Des “clubs cannabis”

Si la possibilité de cultiver soi-même trois plantes demeure dans la feuille de route, les “clubs cannabis” constitueront l’axe majeur de distribution, selon le plan du gouvernement. À but non lucratif, ces associations cultiveront le chanvre dans des conditions de qualité encadrées et distribueront la drogue auprès de leurs membres, dans la limite de 50 grammes par mois, soit deux fois la quantité que les Allemands seront autorisés à avoir sur eux. Chaque club ne pourra dépasser la barre des 500 adhérents.

Ce volet sera présenté dès ce mois-ci au Bundestag. Sur le plan formel, la coalition d’Olaf Scholz veut légiférer sans passer au Bundesrat où les conservateurs, vent debout contre la légalisation, pourraient bloquer les textes.

Cofondateur de l’entreprise Demecan, principal acteur allemand pour le cannabis thérapeutique, également les rangs pour le marché récréatif, Cornelius Maurer veut voir le verre à moitié plein. Il met en avant la “sécurité juridique” du projet expérimental. “Si on regarde ce qui s’est passé au Canada et aux États-Unis, il y a eu d’abord une petite légalisation, pour le cannabis à usage médical, puis des produits pour le marché récréatif et enfin une légalisation plus large”, poursuit-il. Même avec une portée réduite, il voit des perspectives d’affaires dans la légalisation proposée par le gouvernement.

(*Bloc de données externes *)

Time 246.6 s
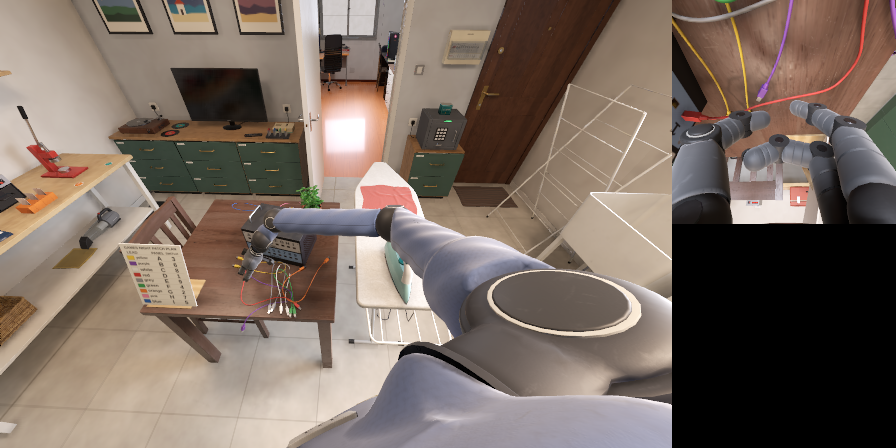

Les associations “auront besoin de trouver les semences ou les plants quelque part. Nous menons des recherches sur la culture du cannabis depuis plusieurs années. Nous avons déjà sélectionné des variétés que nous pouvons mettre à disposition”, précise Cornelius Maurer. Il peut aussi s’imaginer louer les locaux de son entreprise, qui a une plantation près de Dresde, aux “clubs cannabis”. “Ce n’est pas explicitement interdit à ce stade”, fait valoir le responsable de Demecan. Il compte aussi sur les mois à venir pour faire bouger les lignes sur le paramétrage du circuit commercial expérimental. Son idée : étendre le projet à tout le territoire. Une ficelle un peu grosse ? “Ce serait similaire à ce que font les Pays-Bas”, se défend l’entrepreneur en forçant un peu le trait. Dix villes néerlandaises participent à une expérimentation qui doit commencer en 2024.